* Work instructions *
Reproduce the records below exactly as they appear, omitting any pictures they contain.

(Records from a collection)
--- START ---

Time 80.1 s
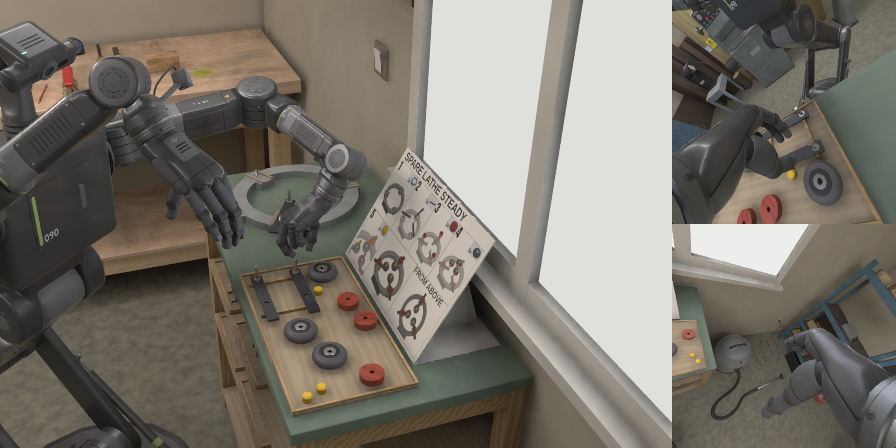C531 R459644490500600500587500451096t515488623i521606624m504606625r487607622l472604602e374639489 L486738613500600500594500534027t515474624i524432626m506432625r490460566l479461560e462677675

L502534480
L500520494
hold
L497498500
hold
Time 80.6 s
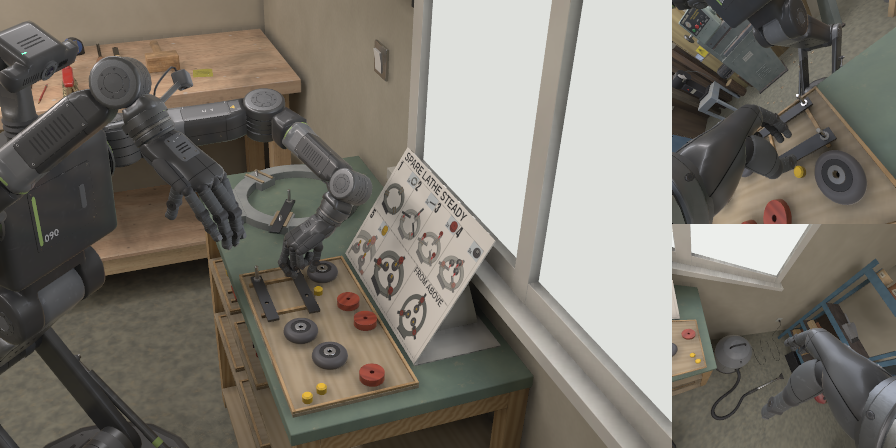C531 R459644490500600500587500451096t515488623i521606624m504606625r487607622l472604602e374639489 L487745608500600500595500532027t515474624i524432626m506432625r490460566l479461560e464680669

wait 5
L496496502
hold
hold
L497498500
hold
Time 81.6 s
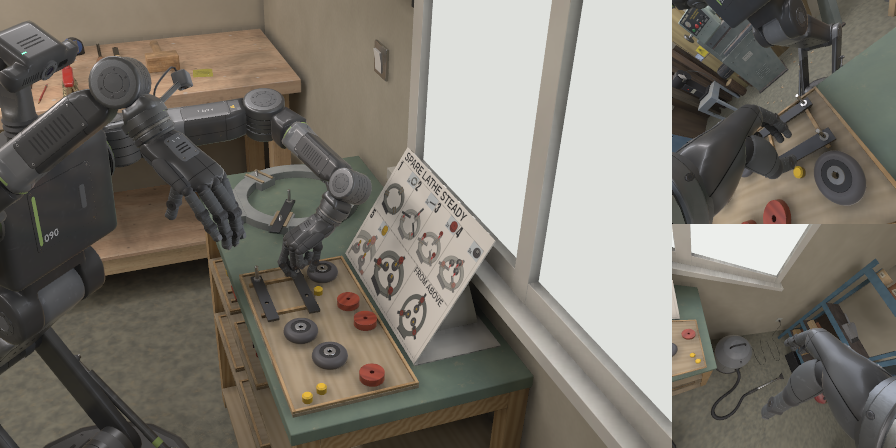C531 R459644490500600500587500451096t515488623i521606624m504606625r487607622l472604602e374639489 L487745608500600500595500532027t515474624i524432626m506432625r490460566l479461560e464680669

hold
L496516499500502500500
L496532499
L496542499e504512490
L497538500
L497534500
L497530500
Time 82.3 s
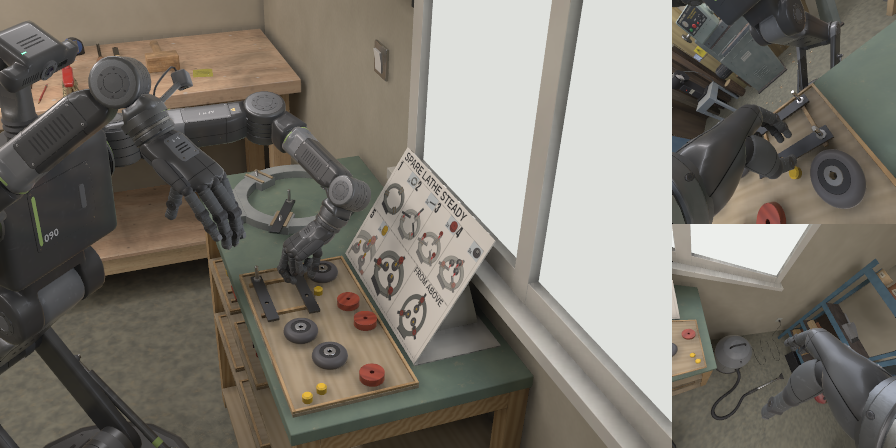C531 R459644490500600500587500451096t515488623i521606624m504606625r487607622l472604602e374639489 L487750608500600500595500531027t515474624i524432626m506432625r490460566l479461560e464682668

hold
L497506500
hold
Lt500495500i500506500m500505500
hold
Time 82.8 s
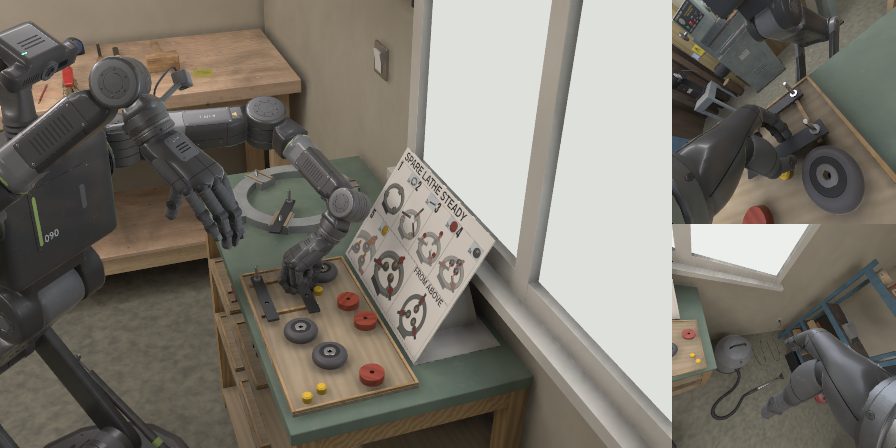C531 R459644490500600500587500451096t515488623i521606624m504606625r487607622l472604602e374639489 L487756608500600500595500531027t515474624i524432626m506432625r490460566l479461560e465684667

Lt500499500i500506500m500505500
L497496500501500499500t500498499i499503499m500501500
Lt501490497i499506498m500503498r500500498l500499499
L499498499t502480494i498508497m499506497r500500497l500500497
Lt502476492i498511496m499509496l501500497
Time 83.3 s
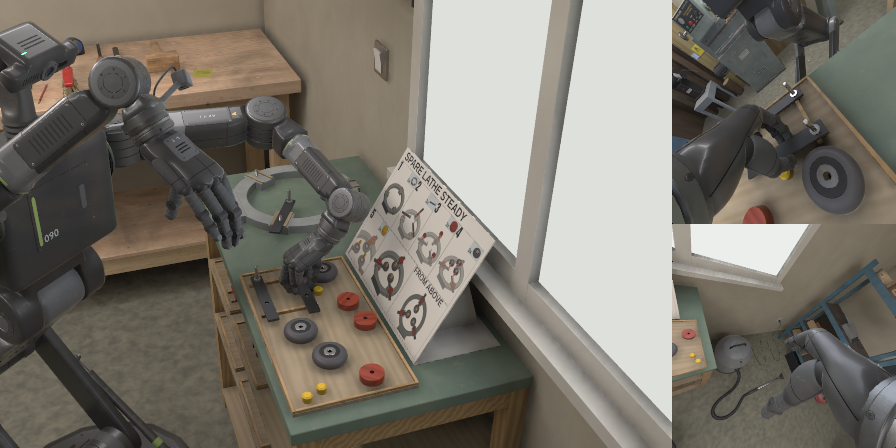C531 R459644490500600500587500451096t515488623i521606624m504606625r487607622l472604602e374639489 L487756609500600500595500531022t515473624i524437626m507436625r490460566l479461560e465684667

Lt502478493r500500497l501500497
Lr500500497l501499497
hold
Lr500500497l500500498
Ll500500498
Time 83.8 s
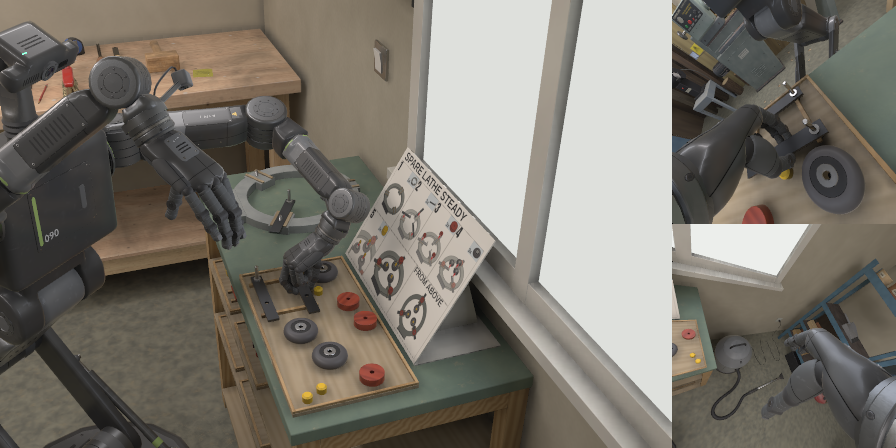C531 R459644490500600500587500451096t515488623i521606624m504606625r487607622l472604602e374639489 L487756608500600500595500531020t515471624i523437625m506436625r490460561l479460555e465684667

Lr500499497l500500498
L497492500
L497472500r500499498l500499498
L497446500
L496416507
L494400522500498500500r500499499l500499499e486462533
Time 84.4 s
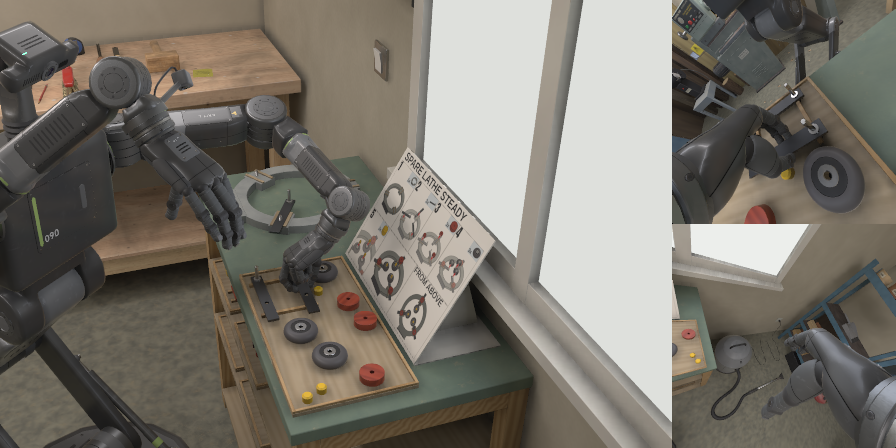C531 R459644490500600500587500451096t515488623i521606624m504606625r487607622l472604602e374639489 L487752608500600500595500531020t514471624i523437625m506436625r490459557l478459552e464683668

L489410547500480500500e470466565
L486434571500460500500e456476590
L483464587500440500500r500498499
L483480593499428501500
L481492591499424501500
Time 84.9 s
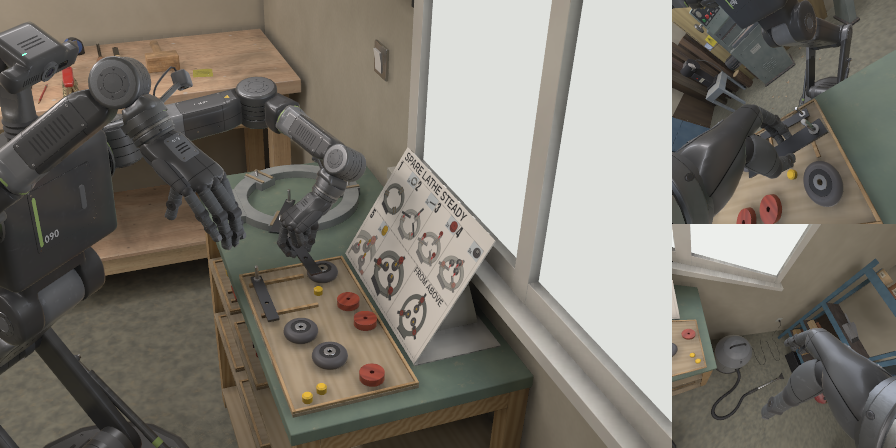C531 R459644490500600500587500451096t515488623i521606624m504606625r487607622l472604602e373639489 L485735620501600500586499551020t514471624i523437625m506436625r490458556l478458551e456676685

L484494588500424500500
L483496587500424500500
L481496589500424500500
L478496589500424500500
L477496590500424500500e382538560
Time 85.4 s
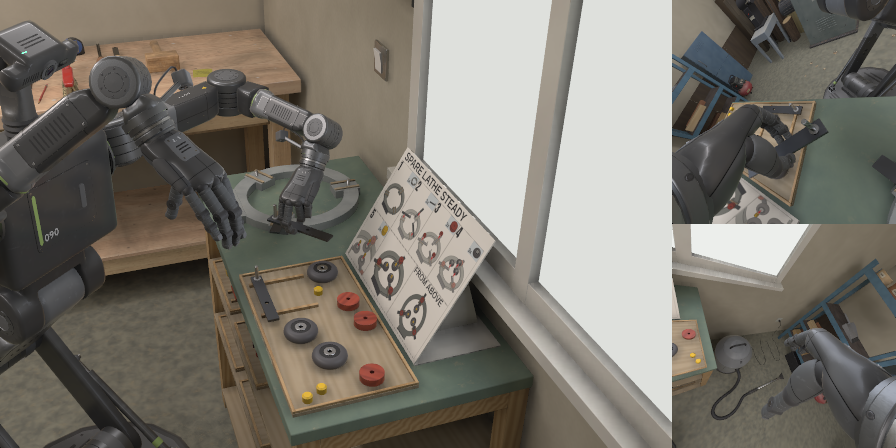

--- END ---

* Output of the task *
Time 80.1 s
C531 R459644490500600500587500451096t515488623i521606624m504606625r487607622l472604602e374639489 L486738613500600500594500534027t515474624i524432626m506432625r490460566l479461560e462677675

L502534480
L500520494
hold
L497498500
hold
Time 80.6 s
C531 R459644490500600500587500451096t515488623i521606624m504606625r487607622l472604602e374639489 L487745608500600500595500532027t515474624i524432626m506432625r490460566l479461560e464680669

wait 5
L496496502
hold
hold
L497498500
hold
Time 81.6 s
C531 R459644490500600500587500451096t515488623i521606624m504606625r487607622l472604602e374639489 L487745608500600500595500532027t515474624i524432626m506432625r490460566l479461560e464680669

hold
L496516499500502500500
L496532499
L496542499e504512490
L497538500
L497534500
L497530500
Time 82.3 s
C531 R459644490500600500587500451096t515488623i521606624m504606625r487607622l472604602e374639489 L487750608500600500595500531027t515474624i524432626m506432625r490460566l479461560e464682668

hold
L497506500
hold
Lt500495500i500506500m500505500
hold
Time 82.8 s
C531 R459644490500600500587500451096t515488623i521606624m504606625r487607622l472604602e374639489 L487756608500600500595500531027t515474624i524432626m506432625r490460566l479461560e465684667

Lt500499500i500506500m500505500
L497496500501500499500t500498499i499503499m500501500
Lt501490497i499506498m500503498r500500498l500499499
L499498499t502480494i498508497m499506497r500500497l500500497
Lt502476492i498511496m499509496l501500497
Time 83.3 s
C531 R459644490500600500587500451096t515488623i521606624m504606625r487607622l472604602e374639489 L487756609500600500595500531022t515473624i524437626m507436625r490460566l479461560e465684667

Lt502478493r500500497l501500497
Lr500500497l501499497
hold
Lr500500497l500500498
Ll500500498
Time 83.8 s
C531 R459644490500600500587500451096t515488623i521606624m504606625r487607622l472604602e374639489 L487756608500600500595500531020t515471624i523437625m506436625r490460561l479460555e465684667

Lr500499497l500500498
L497492500
L497472500r500499498l500499498
L497446500
L496416507
L494400522500498500500r500499499l500499499e486462533
Time 84.4 s
C531 R459644490500600500587500451096t515488623i521606624m504606625r487607622l472604602e374639489 L487752608500600500595500531020t514471624i523437625m506436625r490459557l478459552e464683668

L489410547500480500500e470466565
L486434571500460500500e456476590
L483464587500440500500r500498499
L483480593499428501500
L481492591499424501500
Time 84.9 s
C531 R459644490500600500587500451096t515488623i521606624m504606625r487607622l472604602e373639489 L485735620501600500586499551020t514471624i523437625m506436625r490458556l478458551e456676685

L484494588500424500500
L483496587500424500500
L481496589500424500500
L478496589500424500500
L477496590500424500500e382538560
Time 85.4 s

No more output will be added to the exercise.